本報告書は、この本庄義勝という一人の武将の生涯を、単なる個人史としてではなく、彼を動かした本庄氏、大宝寺氏、そして主家である上杉氏、さらには宿敵・最上氏といった周辺勢力の政治力学、そして豊臣、徳川という中央政権が地方に及ぼした強大な影響力という多層的な文脈の中に位置づけ、その実像を徹底的に解明することを目的とする。彼の生涯は、戦国的な秩序が終焉を迎え、近世的な支配体制へと移行していく時代の縮図そのものであった。
西暦(和暦) |
年齢(数え) |
本庄義勝の動向・関連事項 |
関連人物・勢力 |
1573年(天正元年) |
1歳 |
越後国の武将・本庄繁長の次男として誕生。幼名は千勝丸 2 。 |
父:本庄繁長、主君:上杉謙信 |
1583年(天正11年) |
11歳 |
大宝寺義氏が家臣・東禅寺義長(前森蔵人)の謀反により自害。弟の義興が家督を継ぐ 7 。 |
大宝寺義氏、大宝寺義興、東禅寺義長、最上義光 |
1586年頃(天正14年頃) |
14歳頃 |
最上氏の圧迫に苦しむ大宝寺義興の養子となる 9 。 |
養父:大宝寺義興、上杉景勝 |
1587年(天正15年) |
15歳 |
養父・義興が東禅寺・最上連合軍に攻められ自刃。庄内を追われ、実父のいる越後へ退去 9 。 |
大宝寺義興、最上義光、東禅寺義長 |
1588年(天正16年) |
16歳 |
父・繁長と共に庄内に侵攻。十五里ヶ原の戦いで東禅寺・最上軍に勝利し、庄内を奪還 11 。 |
本庄繁長、上杉景勝、東禅寺義長、東禅寺勝正 |
1589年(天正17年) |
17歳 |
豊臣秀吉に拝謁。「豊臣」姓と「出羽守」の官位を授かり、大宝寺(武藤)義勝として庄内領主の地位を公認される 14 。 |
豊臣秀吉、上杉景勝 |
1591年(天正19年) |
19歳 |
庄内における太閤検地への反発から起きた「藤島一揆」を扇動した嫌疑により、父と共に改易。大和国へ配流される 3 。 |
豊臣秀吉、上杉景勝、直江兼続 |
1592年(文禄元年) |
20歳 |
文禄の役への参陣により赦免され、上杉家に家臣として復帰する 2 。 |
豊臣秀吉、上杉景勝 |
1600年(慶長5年) |
28歳 |
関ヶ原の戦いに際し、父・繁長と共に福島城に籠城。侵攻してきた伊達政宗軍を撃退する(松川の戦い) 4 。 |
本庄繁長、上杉景勝、伊達政宗 |
1614年(慶長19年) |
42歳 |
父・繁長の死に伴い、本庄氏に復して「充長」と改名。本庄家の家督を相続し、福島城代となる 4 。 |
上杉景勝 |
1623年(元和9年) |
51歳 |
嗣子なく死去。上杉定勝の命により、弟の重長が養子として家督を継承 6 。 |
上杉定勝、弟(養子):本庄重長 |
本庄義勝の生涯を理解するためには、彼がその血を受けた本庄氏と、運命を託された大宝寺氏という、二つの氏族の特性と、彼らが置かれていた状況を深く分析する必要がある。一方の武門の誇りと独立不羈の精神、もう一方の没落しつつある名門の苦境。この二つの要素が交差する点に、義勝の人生の出発点はあった。

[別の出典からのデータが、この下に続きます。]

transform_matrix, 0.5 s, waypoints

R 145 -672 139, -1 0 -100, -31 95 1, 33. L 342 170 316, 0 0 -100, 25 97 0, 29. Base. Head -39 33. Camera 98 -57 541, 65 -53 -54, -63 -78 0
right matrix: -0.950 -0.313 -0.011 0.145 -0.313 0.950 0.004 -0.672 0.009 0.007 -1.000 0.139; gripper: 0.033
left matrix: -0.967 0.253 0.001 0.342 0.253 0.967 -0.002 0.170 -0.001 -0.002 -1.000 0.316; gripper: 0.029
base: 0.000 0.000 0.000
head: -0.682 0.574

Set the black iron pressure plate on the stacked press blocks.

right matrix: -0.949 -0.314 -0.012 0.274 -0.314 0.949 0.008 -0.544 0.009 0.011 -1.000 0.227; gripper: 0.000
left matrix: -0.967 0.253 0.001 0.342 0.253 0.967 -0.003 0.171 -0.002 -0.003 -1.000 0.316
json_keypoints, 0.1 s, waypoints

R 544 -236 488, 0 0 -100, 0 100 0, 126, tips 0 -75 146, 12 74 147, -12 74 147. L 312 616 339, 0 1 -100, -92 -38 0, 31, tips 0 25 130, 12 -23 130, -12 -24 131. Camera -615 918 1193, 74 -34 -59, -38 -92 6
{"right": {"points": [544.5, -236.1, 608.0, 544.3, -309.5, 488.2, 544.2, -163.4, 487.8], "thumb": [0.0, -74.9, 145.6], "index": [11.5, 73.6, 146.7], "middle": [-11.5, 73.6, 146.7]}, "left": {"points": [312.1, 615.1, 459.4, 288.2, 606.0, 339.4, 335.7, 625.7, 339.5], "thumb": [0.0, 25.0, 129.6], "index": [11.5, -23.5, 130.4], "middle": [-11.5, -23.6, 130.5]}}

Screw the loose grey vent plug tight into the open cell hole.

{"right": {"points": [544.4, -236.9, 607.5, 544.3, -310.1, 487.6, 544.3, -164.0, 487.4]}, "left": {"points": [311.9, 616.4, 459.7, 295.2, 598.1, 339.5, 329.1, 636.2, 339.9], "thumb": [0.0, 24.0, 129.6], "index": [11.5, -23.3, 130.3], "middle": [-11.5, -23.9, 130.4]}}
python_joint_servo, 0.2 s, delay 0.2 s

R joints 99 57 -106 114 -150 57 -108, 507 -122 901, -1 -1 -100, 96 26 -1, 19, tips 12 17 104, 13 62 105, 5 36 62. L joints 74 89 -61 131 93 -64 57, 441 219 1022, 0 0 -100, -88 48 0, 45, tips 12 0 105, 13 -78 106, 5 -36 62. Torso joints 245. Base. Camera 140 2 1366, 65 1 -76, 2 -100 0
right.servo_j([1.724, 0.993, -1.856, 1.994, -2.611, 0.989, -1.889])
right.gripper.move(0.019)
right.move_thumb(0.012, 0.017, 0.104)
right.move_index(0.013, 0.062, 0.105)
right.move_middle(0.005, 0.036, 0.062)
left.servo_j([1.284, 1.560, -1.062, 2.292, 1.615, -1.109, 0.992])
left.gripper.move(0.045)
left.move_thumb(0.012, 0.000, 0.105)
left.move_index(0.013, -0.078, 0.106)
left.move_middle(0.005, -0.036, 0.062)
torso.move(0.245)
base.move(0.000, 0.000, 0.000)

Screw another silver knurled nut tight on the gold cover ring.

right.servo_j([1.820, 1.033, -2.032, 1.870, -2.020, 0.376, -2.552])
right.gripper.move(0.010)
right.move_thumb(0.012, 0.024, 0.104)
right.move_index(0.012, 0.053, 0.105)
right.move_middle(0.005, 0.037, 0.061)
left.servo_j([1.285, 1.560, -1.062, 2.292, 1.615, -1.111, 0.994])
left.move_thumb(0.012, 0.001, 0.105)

義勝の父、本庄繁長(1540-1614)は、戦国時代の越後において「鬼神」とまで称された傑出した武将であった 17 。繁長の生涯は波乱に満ちている。誕生前に父・房長が同族の小川長資の謀略で命を落とし、自身も母の胎内で刀傷を負ったという逸話が残るほど、その出自からして壮絶であった 17 。天文20年(1551年)、わずか12歳(一説に13歳)で父の仇である叔父を討ち、本庄城(後の村上城)の城主として実権を奪還したという逸話は、彼の剛毅な気性を物語っている 20 。
繁長は上杉謙信に仕え、川中島の戦いや関東出兵で数々の武功を挙げたが、その一方で、極めて強い独立性を保持していた 22 。彼が属した越後北部の国人領主層は「揚北衆(あがきたしゅう)」と呼ばれ、上杉家の中にあって半独立的な地位を保ち、主家と利害が対立すれば、時に反旗を翻すことも厭わない気風を持っていた 23 。事実、繁長は永禄11年(1568年)、恩賞への不満などから武田信玄と通じ、謙信に対して大規模な反乱を起こしている(本庄繁長の乱) 21 。この反乱は、謙信自ら率いる大軍を相手に1年近く籠城し、上杉軍に多大な損害を与えるほどの激戦となった 20 。最終的に蘆名氏の仲介で降伏し、嫡男・顕長を人質に差し出すことで赦免されたが、この一件は繁長の武名と、揚北衆の統制の難しさを天下に知らしめた 21 。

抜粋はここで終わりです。